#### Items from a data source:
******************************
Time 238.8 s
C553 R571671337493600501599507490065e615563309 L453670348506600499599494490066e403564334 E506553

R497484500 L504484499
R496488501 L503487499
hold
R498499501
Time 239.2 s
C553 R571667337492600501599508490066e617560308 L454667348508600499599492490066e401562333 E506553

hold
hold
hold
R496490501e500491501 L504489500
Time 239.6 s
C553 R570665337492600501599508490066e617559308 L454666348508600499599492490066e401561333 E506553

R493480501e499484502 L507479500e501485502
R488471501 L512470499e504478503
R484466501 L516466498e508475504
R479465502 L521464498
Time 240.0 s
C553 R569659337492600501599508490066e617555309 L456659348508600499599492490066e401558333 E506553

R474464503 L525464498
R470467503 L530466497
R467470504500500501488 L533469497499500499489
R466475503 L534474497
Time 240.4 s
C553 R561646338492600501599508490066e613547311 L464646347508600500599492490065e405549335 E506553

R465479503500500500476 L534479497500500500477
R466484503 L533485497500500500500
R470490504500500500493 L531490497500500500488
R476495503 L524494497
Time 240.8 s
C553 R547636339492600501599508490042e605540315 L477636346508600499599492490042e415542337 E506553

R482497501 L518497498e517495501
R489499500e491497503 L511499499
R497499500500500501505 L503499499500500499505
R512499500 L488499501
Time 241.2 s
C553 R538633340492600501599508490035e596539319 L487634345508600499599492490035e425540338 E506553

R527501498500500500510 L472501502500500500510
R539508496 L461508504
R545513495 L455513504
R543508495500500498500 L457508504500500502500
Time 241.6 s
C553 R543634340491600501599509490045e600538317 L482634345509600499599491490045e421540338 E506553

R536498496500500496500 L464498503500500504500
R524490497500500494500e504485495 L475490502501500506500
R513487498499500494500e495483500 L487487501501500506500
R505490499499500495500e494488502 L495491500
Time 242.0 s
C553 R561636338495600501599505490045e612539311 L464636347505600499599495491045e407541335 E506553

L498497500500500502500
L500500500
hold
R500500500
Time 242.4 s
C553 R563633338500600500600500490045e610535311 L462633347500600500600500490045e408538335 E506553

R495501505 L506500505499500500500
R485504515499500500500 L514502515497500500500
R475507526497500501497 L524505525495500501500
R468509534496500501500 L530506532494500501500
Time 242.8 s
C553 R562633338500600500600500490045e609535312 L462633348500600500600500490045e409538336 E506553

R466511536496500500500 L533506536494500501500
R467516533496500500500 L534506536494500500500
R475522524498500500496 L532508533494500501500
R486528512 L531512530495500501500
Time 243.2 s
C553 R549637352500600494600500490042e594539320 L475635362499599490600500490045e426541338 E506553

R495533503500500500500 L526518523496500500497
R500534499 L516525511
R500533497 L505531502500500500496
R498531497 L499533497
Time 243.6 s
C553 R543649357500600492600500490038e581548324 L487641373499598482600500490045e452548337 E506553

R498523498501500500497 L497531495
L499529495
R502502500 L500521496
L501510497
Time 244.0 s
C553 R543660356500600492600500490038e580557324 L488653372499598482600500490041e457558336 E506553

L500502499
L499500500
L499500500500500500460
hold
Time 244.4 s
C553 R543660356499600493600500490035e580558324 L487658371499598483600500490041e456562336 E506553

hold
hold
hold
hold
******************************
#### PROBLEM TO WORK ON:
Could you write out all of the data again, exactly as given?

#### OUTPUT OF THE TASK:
Time 238.8 s
C553 R571671337493600501599507490065e615563309 L453670348506600499599494490066e403564334 E506553

R497484500 L504484499
R496488501 L503487499
hold
R498499501
Time 239.2 s
C553 R571667337492600501599508490066e617560308 L454667348508600499599492490066e401562333 E506553

hold
hold
hold
R496490501e500491501 L504489500
Time 239.6 s
C553 R570665337492600501599508490066e617559308 L454666348508600499599492490066e401561333 E506553

R493480501e499484502 L507479500e501485502
R488471501 L512470499e504478503
R484466501 L516466498e508475504
R479465502 L521464498
Time 240.0 s
C553 R569659337492600501599508490066e617555309 L456659348508600499599492490066e401558333 E506553

R474464503 L525464498
R470467503 L530466497
R467470504500500501488 L533469497499500499489
R466475503 L534474497
Time 240.4 s
C553 R561646338492600501599508490066e613547311 L464646347508600500599492490065e405549335 E506553

R465479503500500500476 L534479497500500500477
R466484503 L533485497500500500500
R470490504500500500493 L531490497500500500488
R476495503 L524494497
Time 240.8 s
C553 R547636339492600501599508490042e605540315 L477636346508600499599492490042e415542337 E506553

R482497501 L518497498e517495501
R489499500e491497503 L511499499
R497499500500500501505 L503499499500500499505
R512499500 L488499501
Time 241.2 s
C553 R538633340492600501599508490035e596539319 L487634345508600499599492490035e425540338 E506553

R527501498500500500510 L472501502500500500510
R539508496 L461508504
R545513495 L455513504
R543508495500500498500 L457508504500500502500
Time 241.6 s
C553 R543634340491600501599509490045e600538317 L482634345509600499599491490045e421540338 E506553

R536498496500500496500 L464498503500500504500
R524490497500500494500e504485495 L475490502501500506500
R513487498499500494500e495483500 L487487501501500506500
R505490499499500495500e494488502 L495491500
Time 242.0 s
C553 R561636338495600501599505490045e612539311 L464636347505600499599495491045e407541335 E506553

L498497500500500502500
L500500500
hold
R500500500
Time 242.4 s
C553 R563633338500600500600500490045e610535311 L462633347500600500600500490045e408538335 E506553

R495501505 L506500505499500500500
R485504515499500500500 L514502515497500500500
R475507526497500501497 L524505525495500501500
R468509534496500501500 L530506532494500501500
Time 242.8 s
C553 R562633338500600500600500490045e609535312 L462633348500600500600500490045e409538336 E506553

R466511536496500500500 L533506536494500501500
R467516533496500500500 L534506536494500500500
R475522524498500500496 L532508533494500501500
R486528512 L531512530495500501500
Time 243.2 s
C553 R549637352500600494600500490042e594539320 L475635362499599490600500490045e426541338 E506553

R495533503500500500500 L526518523496500500497
R500534499 L516525511
R500533497 L505531502500500500496
R498531497 L499533497
Time 243.6 s
C553 R543649357500600492600500490038e581548324 L487641373499598482600500490045e452548337 E506553

R498523498501500500497 L497531495
L499529495
R502502500 L500521496
L501510497
Time 244.0 s
C553 R543660356500600492600500490038e580557324 L488653372499598482600500490041e457558336 E506553

L500502499
L499500500
L499500500500500500460
hold
Time 244.4 s
C553 R543660356499600493600500490035e580558324 L487658371499598483600500490041e456562336 E506553

hold
hold
hold
hold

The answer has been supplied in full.